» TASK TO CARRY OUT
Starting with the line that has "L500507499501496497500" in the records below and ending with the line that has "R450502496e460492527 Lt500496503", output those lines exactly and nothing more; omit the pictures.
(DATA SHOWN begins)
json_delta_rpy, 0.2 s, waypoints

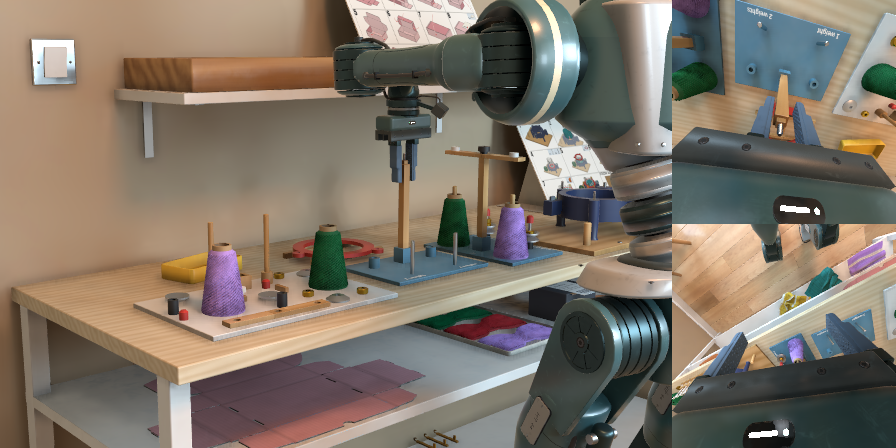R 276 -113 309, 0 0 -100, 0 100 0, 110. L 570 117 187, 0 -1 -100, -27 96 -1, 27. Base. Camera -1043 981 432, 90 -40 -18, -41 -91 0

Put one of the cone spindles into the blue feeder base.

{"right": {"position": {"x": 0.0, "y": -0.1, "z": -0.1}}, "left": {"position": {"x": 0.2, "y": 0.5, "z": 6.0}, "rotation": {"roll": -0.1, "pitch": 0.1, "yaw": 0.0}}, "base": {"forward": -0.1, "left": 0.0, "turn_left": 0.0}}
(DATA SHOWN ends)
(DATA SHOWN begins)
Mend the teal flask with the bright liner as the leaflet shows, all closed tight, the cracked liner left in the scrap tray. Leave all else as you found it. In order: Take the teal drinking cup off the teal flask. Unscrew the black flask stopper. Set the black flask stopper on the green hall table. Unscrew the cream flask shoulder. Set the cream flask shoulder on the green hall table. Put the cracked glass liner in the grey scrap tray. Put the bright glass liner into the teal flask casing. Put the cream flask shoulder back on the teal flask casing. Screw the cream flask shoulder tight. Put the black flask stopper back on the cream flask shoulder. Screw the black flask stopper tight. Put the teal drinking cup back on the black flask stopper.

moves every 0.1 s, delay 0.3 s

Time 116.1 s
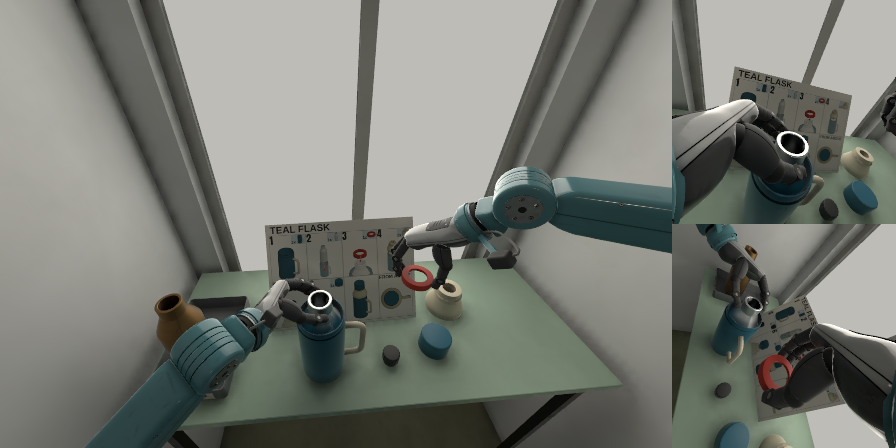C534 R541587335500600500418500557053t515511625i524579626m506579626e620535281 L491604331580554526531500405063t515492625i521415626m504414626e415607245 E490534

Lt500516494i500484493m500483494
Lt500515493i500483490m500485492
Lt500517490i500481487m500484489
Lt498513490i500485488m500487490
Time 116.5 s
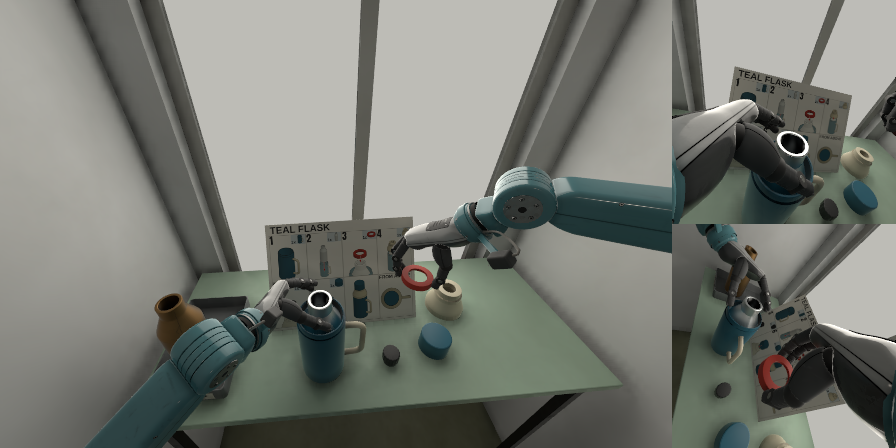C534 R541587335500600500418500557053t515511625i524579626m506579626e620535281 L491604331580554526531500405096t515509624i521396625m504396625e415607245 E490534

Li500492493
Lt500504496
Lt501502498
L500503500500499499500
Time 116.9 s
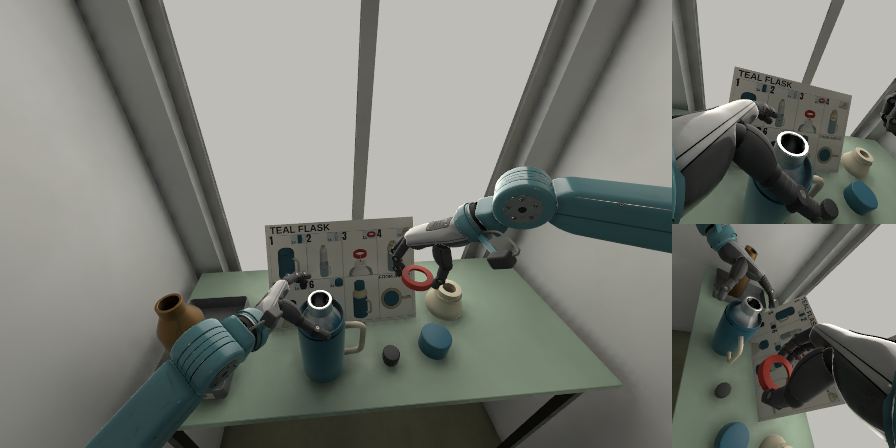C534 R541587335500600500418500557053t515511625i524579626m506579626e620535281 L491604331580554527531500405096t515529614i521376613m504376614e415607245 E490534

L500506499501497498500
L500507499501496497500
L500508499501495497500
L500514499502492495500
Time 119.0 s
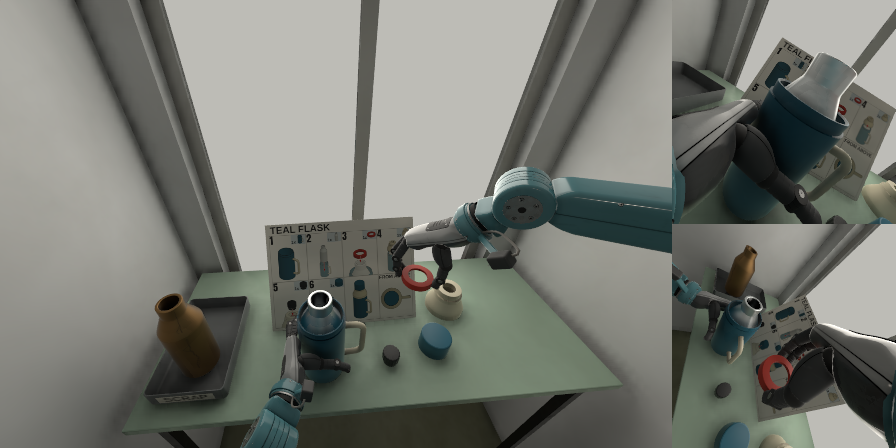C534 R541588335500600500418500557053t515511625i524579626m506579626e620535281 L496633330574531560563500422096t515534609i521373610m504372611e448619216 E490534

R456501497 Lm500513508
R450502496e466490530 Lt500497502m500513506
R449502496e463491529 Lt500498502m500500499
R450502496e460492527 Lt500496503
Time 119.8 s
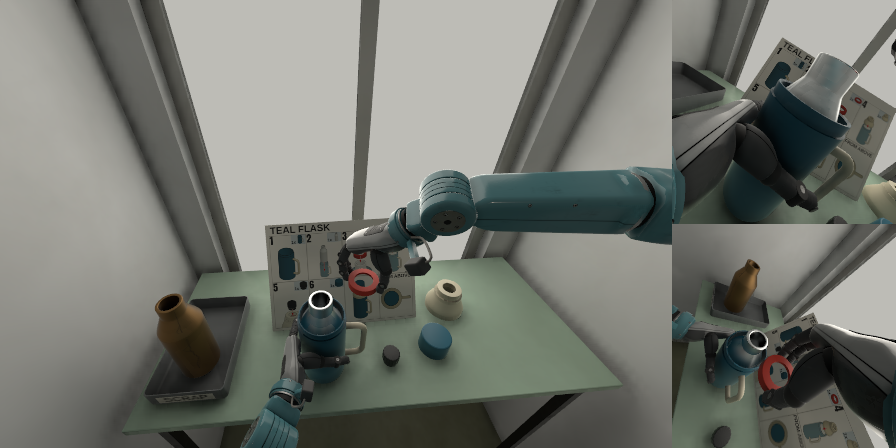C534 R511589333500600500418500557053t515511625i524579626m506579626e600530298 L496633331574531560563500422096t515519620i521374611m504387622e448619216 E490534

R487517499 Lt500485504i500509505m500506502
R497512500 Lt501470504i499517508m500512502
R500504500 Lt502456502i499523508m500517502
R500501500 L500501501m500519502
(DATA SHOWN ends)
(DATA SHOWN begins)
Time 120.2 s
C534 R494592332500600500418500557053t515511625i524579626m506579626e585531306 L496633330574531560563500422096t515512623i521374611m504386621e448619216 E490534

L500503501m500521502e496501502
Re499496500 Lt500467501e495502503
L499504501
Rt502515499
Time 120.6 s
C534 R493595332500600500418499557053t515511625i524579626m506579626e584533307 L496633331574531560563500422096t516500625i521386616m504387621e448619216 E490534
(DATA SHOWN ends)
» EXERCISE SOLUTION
L500507499501496497500
L500508499501495497500
L500514499502492495500
Time 119.0 s
C534 R541588335500600500418500557053t515511625i524579626m506579626e620535281 L496633330574531560563500422096t515534609i521373610m504372611e448619216 E490534

R456501497 Lm500513508
R450502496e466490530 Lt500497502m500513506
R449502496e463491529 Lt500498502m500500499
R450502496e460492527 Lt500496503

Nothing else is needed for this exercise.